Полет на заре | страница 59
Юра Гагарин… Вот — Человек! Вот пример для тебя, капитан Куницын. Отправляясь первым в мире в свой беспримерный космический рейс, он знал, что может не вернуться на землю, сгореть подобно метеору, но не дрогнул даже перед такой опасностью. Или ты считаешь, что он не думал об этом? Думал. Он тоже живой человек. А ты боишься моря.
«Безумству храбрых поем мы песню!..» Это — Горький. Ты прав, дорогой Алексей Максимович. «Безумство храбрых — вот мудрость жизни». Теперь я знаю, что делать. Близится ночь. Час-полтора еще можно оставаться здесь, ожидая помощи. Но чтобы меня могли обнаружить с воздуха или с моря, надо ходить, махать руками. Так какая разница, где двигаться: по суше или по воде?
Разница есть. Одинаково холодно и здесь, в промозглой сырости, и там, в волнах. Но на суше мечешься на одном месте, как белка в колесе, а по морю можно плыть к земле, к людям. Там скорее и катер встретишь».
Куницын, почти не хромая, быстро пошел к берегу. Принятое решение прибавило сил.
Жаль только, что в маленькой лодке сидеть неловко. Вот если бы скамеечка, чтобы не поджимать больные ноги.
На бортах лодки петли для больших весел. У него — крохотные. Он продел в петли палку, которая служила ему костылем: это будет скамейка.

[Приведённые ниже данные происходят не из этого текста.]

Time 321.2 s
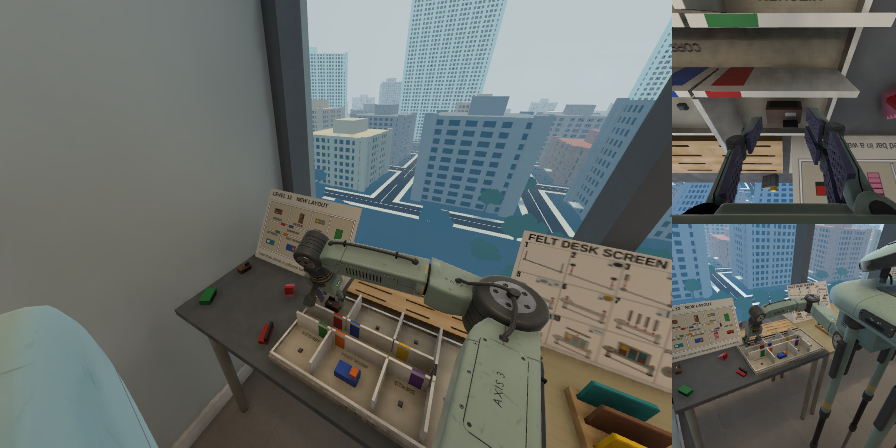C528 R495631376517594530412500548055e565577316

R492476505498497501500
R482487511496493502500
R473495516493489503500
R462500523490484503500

Море, навоевавшись за минувшие сутки, колыхалось устало, лениво, будто выбирая в своем огромном ложе более удобное положение, чтобы спокойно улечься на отдых. Летчик постоял перед ним минуту-другую в нерешительности, затем спустил лодку на воду и сел на «скамейку».
Ух! Лодка тут же опрокинулась, Куницын навзничь плюхнулся в волны. Он не учел, что, садясь на продетую в петли палку, сместит центр тяжести.
Чертыхаясь и отплевываясь, Иван вскочил на ноги. Одежда немного провяла на ветру и от собственного тепла, и вот, насквозь промокший, он опять будет дрожать от холода.
Он впервые глухо застонал. Не от боли. От обиды. Надо же — одно за другим все тридцать три несчастья. Глаза застилала горячая пелена. Наверно, поднимается температура. Простуды, конечно же, не миновать. Не отказаться ли от задуманного?
— Ни за что. Поплыву! — процедил он с ожесточением. — Все равно поплыву.
«Это безумие!» — леденящим шепотом отозвался прибой.
«Безумству храбрых поем мы песню…»
Выдернув палку, Иван со злостью отшвырнул ее в сторону и забрался в лодку. И — поплыл, загребая самодельными веслами.
Куда?
Вперед!
От берега, от холодной, но незыблемой суши он поплыл, бросая вызов стихии.
А море, словно заманивая его в свою бездну, вдруг прикинулось спокойным. Волны слегка кудрявились шелестящей пеной, но их шелест был ласковым, мягким.